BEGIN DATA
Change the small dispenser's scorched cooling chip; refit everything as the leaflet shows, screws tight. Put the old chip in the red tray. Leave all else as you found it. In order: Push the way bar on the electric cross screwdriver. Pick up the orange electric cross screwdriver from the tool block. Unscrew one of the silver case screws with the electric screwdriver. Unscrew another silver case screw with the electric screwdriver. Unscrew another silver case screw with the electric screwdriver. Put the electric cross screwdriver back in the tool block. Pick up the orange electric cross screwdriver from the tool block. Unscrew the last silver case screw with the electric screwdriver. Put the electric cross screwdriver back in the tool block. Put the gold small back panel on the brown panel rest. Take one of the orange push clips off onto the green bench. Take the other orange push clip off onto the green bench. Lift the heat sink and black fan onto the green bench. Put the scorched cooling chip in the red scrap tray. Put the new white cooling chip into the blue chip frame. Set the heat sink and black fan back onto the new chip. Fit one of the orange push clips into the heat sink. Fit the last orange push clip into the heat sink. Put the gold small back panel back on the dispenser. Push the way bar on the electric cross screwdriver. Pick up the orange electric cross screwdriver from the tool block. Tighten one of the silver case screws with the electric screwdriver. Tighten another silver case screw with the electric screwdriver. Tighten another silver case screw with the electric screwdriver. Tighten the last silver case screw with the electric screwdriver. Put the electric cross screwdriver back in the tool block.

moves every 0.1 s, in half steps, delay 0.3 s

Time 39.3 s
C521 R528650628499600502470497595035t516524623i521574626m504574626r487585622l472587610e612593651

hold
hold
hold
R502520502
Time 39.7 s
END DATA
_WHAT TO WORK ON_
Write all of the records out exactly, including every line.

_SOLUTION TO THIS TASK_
Change the small dispenser's scorched cooling chip; refit everything as the leaflet shows, screws tight. Put the old chip in the red tray. Leave all else as you found it. In order: Push the way bar on the electric cross screwdriver. Pick up the orange electric cross screwdriver from the tool block. Unscrew one of the silver case screws with the electric screwdriver. Unscrew another silver case screw with the electric screwdriver. Unscrew another silver case screw with the electric screwdriver. Put the electric cross screwdriver back in the tool block. Pick up the orange electric cross screwdriver from the tool block. Unscrew the last silver case screw with the electric screwdriver. Put the electric cross screwdriver back in the tool block. Put the gold small back panel on the brown panel rest. Take one of the orange push clips off onto the green bench. Take the other orange push clip off onto the green bench. Lift the heat sink and black fan onto the green bench. Put the scorched cooling chip in the red scrap tray. Put the new white cooling chip into the blue chip frame. Set the heat sink and black fan back onto the new chip. Fit one of the orange push clips into the heat sink. Fit the last orange push clip into the heat sink. Put the gold small back panel back on the dispenser. Push the way bar on the electric cross screwdriver. Pick up the orange electric cross screwdriver from the tool block. Tighten one of the silver case screws with the electric screwdriver. Tighten another silver case screw with the electric screwdriver. Tighten another silver case screw with the electric screwdriver. Tighten the last silver case screw with the electric screwdriver. Put the electric cross screwdriver back in the tool block.

moves every 0.1 s, in half steps, delay 0.3 s

Time 39.3 s
C521 R528650628499600502470497595035t516524623i521574626m504574626r487585622l472587610e612593651

hold
hold
hold
R502520502
Time 39.7 s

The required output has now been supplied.